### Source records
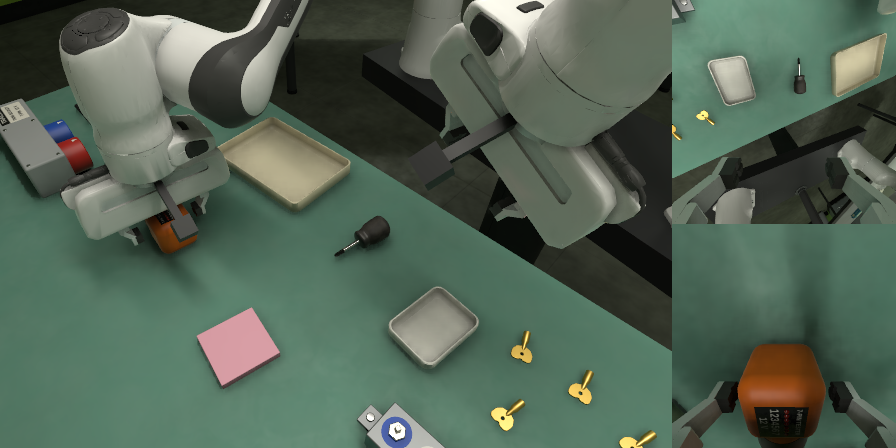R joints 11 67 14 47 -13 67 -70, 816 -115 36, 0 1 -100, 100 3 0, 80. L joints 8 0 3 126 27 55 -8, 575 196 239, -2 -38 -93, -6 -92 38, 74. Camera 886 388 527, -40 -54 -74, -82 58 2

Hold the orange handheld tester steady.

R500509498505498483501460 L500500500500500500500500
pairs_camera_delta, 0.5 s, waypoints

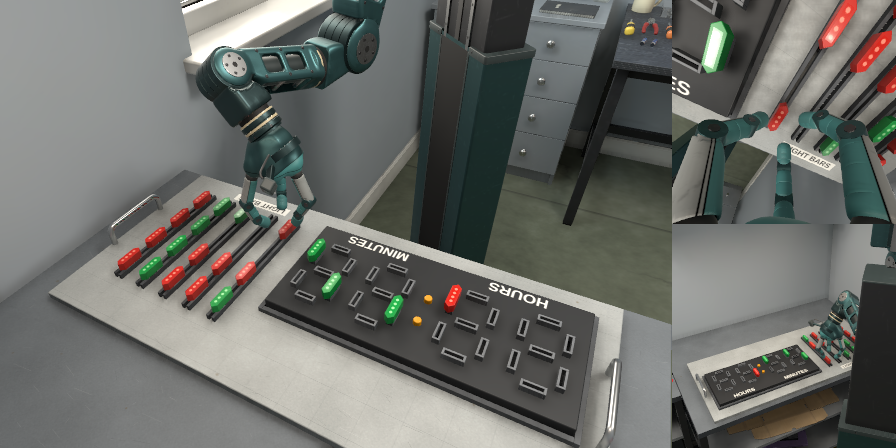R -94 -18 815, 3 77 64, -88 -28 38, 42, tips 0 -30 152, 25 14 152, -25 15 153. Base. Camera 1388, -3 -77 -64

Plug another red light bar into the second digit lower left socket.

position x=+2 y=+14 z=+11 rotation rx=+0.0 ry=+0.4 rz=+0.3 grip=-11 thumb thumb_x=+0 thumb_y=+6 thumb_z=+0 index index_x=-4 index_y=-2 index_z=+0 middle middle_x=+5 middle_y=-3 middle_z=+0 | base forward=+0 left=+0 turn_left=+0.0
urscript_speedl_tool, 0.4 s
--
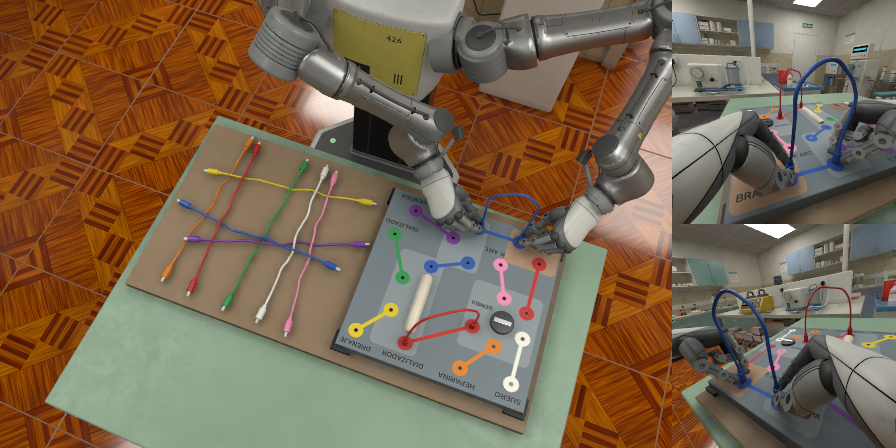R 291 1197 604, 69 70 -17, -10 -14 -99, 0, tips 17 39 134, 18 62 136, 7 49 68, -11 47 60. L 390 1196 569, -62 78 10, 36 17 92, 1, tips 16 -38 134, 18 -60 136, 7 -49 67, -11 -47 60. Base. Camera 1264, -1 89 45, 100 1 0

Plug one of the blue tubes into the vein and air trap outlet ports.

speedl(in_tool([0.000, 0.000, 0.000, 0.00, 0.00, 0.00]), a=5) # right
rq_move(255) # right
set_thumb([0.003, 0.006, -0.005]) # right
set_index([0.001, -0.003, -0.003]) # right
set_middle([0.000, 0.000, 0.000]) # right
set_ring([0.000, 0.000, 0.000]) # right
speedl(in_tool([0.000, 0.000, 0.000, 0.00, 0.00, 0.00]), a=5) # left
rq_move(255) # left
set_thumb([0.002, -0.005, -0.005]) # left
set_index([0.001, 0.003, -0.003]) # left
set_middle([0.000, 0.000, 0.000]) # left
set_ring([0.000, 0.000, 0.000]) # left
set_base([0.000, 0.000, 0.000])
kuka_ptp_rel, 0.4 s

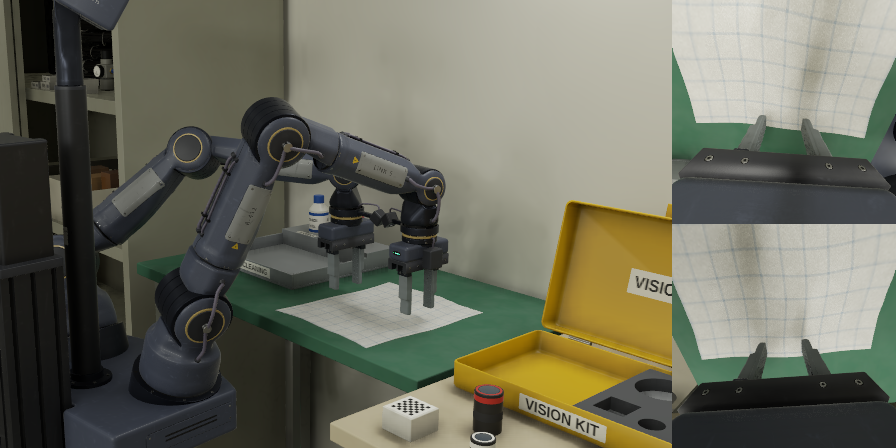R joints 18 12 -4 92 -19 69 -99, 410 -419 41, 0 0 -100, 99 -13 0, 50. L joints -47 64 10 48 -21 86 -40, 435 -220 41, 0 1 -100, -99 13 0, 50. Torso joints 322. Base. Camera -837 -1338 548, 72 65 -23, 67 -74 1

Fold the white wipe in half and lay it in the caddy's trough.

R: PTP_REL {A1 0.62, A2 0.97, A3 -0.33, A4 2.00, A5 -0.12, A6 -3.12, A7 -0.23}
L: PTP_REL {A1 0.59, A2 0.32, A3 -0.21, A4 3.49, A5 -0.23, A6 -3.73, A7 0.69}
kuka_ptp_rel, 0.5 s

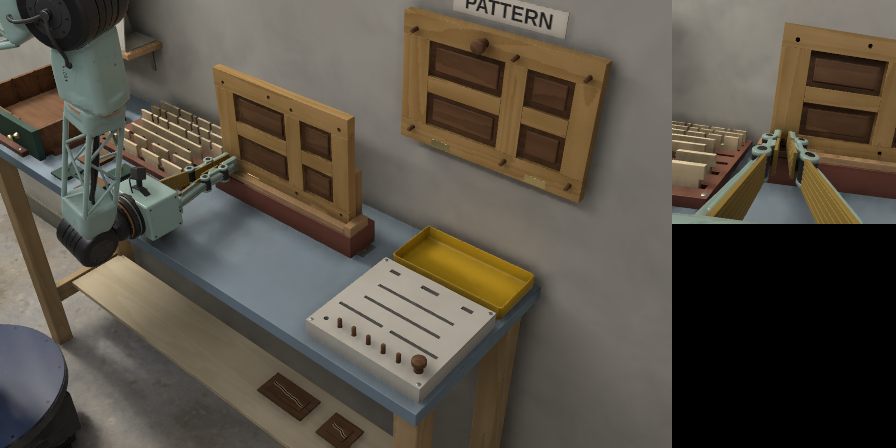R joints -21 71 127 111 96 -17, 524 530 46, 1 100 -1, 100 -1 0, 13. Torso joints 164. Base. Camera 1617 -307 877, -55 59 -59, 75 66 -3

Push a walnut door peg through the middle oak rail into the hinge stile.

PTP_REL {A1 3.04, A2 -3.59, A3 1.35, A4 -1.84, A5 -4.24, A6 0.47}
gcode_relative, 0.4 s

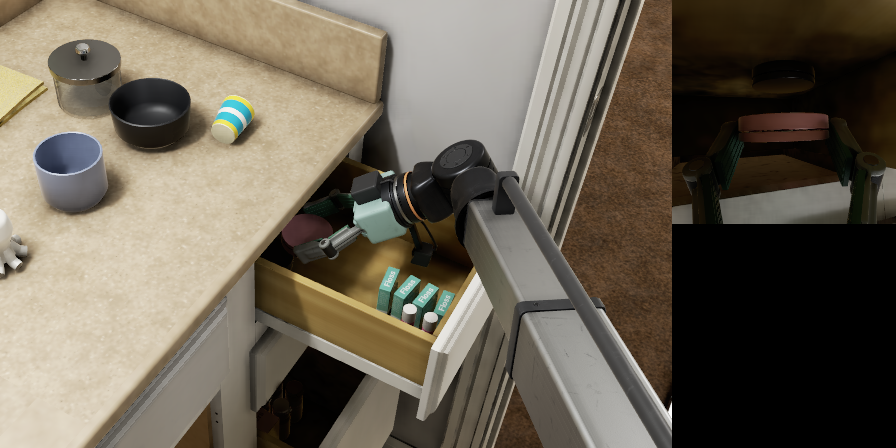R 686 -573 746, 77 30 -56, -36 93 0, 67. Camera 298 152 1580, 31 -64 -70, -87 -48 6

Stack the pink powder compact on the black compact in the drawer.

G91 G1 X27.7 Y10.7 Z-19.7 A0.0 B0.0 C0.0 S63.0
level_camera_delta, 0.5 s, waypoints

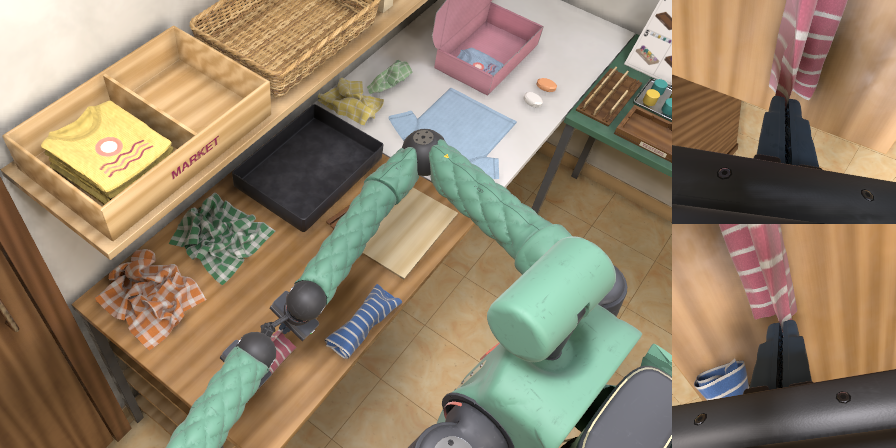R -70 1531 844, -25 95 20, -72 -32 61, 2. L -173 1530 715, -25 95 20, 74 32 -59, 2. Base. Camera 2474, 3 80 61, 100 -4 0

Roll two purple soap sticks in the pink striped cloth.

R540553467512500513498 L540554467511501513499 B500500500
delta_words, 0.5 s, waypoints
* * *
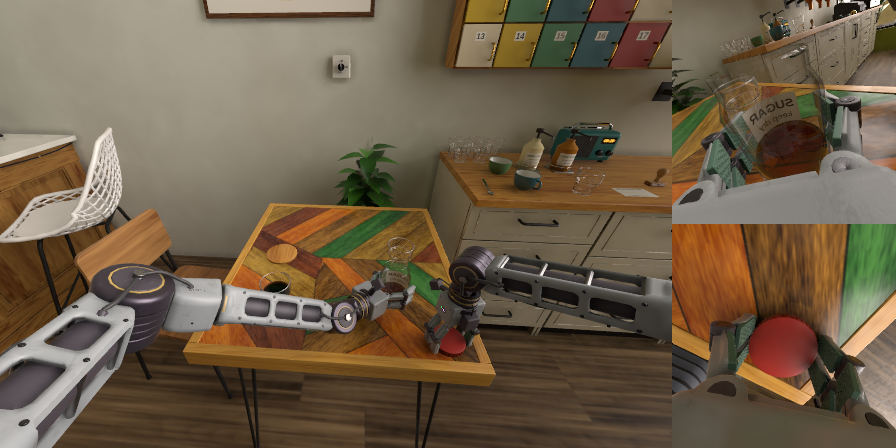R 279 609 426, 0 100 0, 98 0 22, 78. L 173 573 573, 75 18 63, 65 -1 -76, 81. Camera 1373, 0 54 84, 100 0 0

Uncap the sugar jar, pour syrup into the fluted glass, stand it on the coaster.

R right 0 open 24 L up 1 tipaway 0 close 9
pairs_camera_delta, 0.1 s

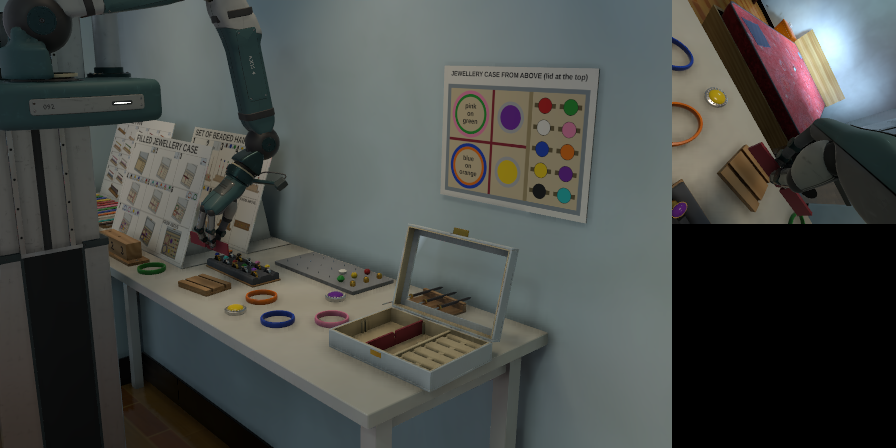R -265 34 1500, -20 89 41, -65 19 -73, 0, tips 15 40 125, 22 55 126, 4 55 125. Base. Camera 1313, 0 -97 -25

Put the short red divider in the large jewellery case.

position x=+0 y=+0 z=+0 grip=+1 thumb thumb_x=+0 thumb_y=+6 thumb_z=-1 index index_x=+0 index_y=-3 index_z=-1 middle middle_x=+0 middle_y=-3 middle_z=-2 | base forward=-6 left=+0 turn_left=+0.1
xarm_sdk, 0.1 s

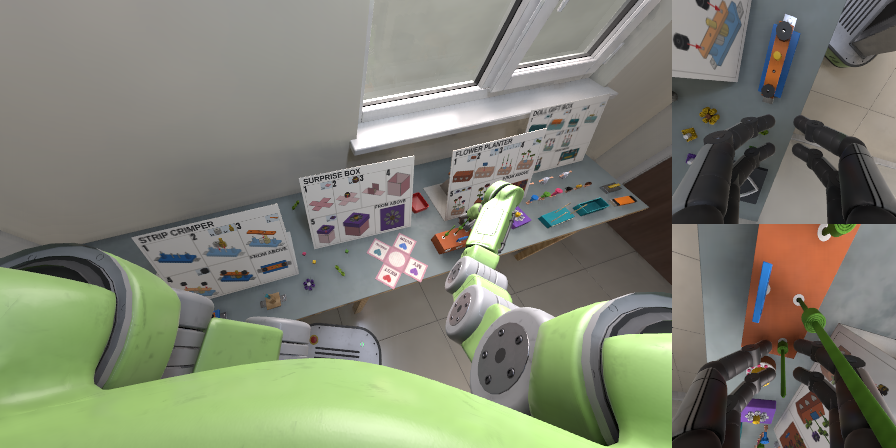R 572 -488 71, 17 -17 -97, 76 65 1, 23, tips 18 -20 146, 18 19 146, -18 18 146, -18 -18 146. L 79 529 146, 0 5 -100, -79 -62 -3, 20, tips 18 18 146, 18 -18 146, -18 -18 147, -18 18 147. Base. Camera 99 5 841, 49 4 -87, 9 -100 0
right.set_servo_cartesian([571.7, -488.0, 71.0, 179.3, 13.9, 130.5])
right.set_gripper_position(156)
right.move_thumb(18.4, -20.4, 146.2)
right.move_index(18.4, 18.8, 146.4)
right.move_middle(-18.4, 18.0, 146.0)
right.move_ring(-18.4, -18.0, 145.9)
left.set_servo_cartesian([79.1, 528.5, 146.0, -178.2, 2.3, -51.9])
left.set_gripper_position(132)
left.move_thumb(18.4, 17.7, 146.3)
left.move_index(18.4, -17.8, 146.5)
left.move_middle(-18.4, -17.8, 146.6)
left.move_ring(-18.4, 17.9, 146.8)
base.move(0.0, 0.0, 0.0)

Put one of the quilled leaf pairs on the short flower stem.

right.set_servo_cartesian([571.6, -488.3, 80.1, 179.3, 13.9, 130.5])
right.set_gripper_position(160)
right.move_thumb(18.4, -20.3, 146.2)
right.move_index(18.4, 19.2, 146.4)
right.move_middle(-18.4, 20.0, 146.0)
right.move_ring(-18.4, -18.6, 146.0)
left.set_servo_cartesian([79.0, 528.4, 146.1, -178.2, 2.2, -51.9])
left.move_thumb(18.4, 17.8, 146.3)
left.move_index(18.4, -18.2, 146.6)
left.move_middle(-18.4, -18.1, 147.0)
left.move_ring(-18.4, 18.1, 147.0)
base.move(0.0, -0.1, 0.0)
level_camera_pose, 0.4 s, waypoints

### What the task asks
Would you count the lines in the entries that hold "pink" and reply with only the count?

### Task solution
2